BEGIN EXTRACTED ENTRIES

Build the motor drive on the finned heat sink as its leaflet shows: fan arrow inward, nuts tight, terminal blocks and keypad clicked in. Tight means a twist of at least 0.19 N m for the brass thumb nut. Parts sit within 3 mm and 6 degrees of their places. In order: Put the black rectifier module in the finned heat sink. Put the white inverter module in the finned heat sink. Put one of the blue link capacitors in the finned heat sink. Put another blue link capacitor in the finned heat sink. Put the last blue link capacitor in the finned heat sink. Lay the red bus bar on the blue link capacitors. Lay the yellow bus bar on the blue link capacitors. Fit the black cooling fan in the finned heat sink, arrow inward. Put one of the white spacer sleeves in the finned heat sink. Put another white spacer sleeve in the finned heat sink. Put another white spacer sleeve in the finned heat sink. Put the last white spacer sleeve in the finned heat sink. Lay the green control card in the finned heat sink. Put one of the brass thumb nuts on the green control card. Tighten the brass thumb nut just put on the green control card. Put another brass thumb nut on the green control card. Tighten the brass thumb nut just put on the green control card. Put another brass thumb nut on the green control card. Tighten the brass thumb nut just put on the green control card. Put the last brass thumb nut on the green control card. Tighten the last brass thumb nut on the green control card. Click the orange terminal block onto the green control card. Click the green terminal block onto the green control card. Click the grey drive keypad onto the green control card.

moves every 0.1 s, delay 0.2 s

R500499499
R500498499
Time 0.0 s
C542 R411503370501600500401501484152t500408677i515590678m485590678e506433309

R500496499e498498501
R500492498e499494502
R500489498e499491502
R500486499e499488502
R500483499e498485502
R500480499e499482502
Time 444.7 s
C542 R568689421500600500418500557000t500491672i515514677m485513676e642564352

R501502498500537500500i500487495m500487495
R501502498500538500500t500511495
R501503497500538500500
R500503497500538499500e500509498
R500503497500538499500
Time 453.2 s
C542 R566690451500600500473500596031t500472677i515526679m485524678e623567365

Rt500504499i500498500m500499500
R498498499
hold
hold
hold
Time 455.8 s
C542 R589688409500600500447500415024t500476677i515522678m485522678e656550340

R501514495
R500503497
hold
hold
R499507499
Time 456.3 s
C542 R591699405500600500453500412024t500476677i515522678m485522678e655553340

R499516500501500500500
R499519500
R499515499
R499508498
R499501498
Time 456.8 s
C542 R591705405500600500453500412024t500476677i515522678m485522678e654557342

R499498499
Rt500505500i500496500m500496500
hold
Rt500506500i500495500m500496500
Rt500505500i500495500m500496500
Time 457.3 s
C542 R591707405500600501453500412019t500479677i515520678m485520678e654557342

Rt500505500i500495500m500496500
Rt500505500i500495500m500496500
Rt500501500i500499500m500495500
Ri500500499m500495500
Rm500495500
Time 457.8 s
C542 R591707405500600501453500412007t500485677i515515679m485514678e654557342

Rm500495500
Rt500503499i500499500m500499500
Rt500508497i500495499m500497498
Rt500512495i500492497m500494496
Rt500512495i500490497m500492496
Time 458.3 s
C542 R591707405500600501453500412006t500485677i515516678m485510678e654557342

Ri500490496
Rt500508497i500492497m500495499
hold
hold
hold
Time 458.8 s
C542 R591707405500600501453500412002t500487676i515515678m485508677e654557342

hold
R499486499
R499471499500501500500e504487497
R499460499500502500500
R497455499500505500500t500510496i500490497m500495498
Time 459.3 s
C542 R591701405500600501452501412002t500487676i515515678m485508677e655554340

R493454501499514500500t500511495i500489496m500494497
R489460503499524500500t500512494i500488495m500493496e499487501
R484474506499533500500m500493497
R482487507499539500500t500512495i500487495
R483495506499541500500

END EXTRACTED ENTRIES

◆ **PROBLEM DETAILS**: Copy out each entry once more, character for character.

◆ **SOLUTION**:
Build the motor drive on the finned heat sink as its leaflet shows: fan arrow inward, nuts tight, terminal blocks and keypad clicked in. Tight means a twist of at least 0.19 N m for the brass thumb nut. Parts sit within 3 mm and 6 degrees of their places. In order: Put the black rectifier module in the finned heat sink. Put the white inverter module in the finned heat sink. Put one of the blue link capacitors in the finned heat sink. Put another blue link capacitor in the finned heat sink. Put the last blue link capacitor in the finned heat sink. Lay the red bus bar on the blue link capacitors. Lay the yellow bus bar on the blue link capacitors. Fit the black cooling fan in the finned heat sink, arrow inward. Put one of the white spacer sleeves in the finned heat sink. Put another white spacer sleeve in the finned heat sink. Put another white spacer sleeve in the finned heat sink. Put the last white spacer sleeve in the finned heat sink. Lay the green control card in the finned heat sink. Put one of the brass thumb nuts on the green control card. Tighten the brass thumb nut just put on the green control card. Put another brass thumb nut on the green control card. Tighten the brass thumb nut just put on the green control card. Put another brass thumb nut on the green control card. Tighten the brass thumb nut just put on the green control card. Put the last brass thumb nut on the green control card. Tighten the last brass thumb nut on the green control card. Click the orange terminal block onto the green control card. Click the green terminal block onto the green control card. Click the grey drive keypad onto the green control card.

moves every 0.1 s, delay 0.2 s

R500499499
R500498499
Time 0.0 s
C542 R411503370501600500401501484152t500408677i515590678m485590678e506433309

R500496499e498498501
R500492498e499494502
R500489498e499491502
R500486499e499488502
R500483499e498485502
R500480499e499482502
Time 444.7 s
C542 R568689421500600500418500557000t500491672i515514677m485513676e642564352

R501502498500537500500i500487495m500487495
R501502498500538500500t500511495
R501503497500538500500
R500503497500538499500e500509498
R500503497500538499500
Time 453.2 s
C542 R566690451500600500473500596031t500472677i515526679m485524678e623567365

Rt500504499i500498500m500499500
R498498499
hold
hold
hold
Time 455.8 s
C542 R589688409500600500447500415024t500476677i515522678m485522678e656550340

R501514495
R500503497
hold
hold
R499507499
Time 456.3 s
C542 R591699405500600500453500412024t500476677i515522678m485522678e655553340

R499516500501500500500
R499519500
R499515499
R499508498
R499501498
Time 456.8 s
C542 R591705405500600500453500412024t500476677i515522678m485522678e654557342

R499498499
Rt500505500i500496500m500496500
hold
Rt500506500i500495500m500496500
Rt500505500i500495500m500496500
Time 457.3 s
C542 R591707405500600501453500412019t500479677i515520678m485520678e654557342

Rt500505500i500495500m500496500
Rt500505500i500495500m500496500
Rt500501500i500499500m500495500
Ri500500499m500495500
Rm500495500
Time 457.8 s
C542 R591707405500600501453500412007t500485677i515515679m485514678e654557342

Rm500495500
Rt500503499i500499500m500499500
Rt500508497i500495499m500497498
Rt500512495i500492497m500494496
Rt500512495i500490497m500492496
Time 458.3 s
C542 R591707405500600501453500412006t500485677i515516678m485510678e654557342

Ri500490496
Rt500508497i500492497m500495499
hold
hold
hold
Time 458.8 s
C542 R591707405500600501453500412002t500487676i515515678m485508677e654557342

hold
R499486499
R499471499500501500500e504487497
R499460499500502500500
R497455499500505500500t500510496i500490497m500495498
Time 459.3 s
C542 R591701405500600501452501412002t500487676i515515678m485508677e655554340

R493454501499514500500t500511495i500489496m500494497
R489460503499524500500t500512494i500488495m500493496e499487501
R484474506499533500500m500493497
R482487507499539500500t500512495i500487495
R483495506499541500500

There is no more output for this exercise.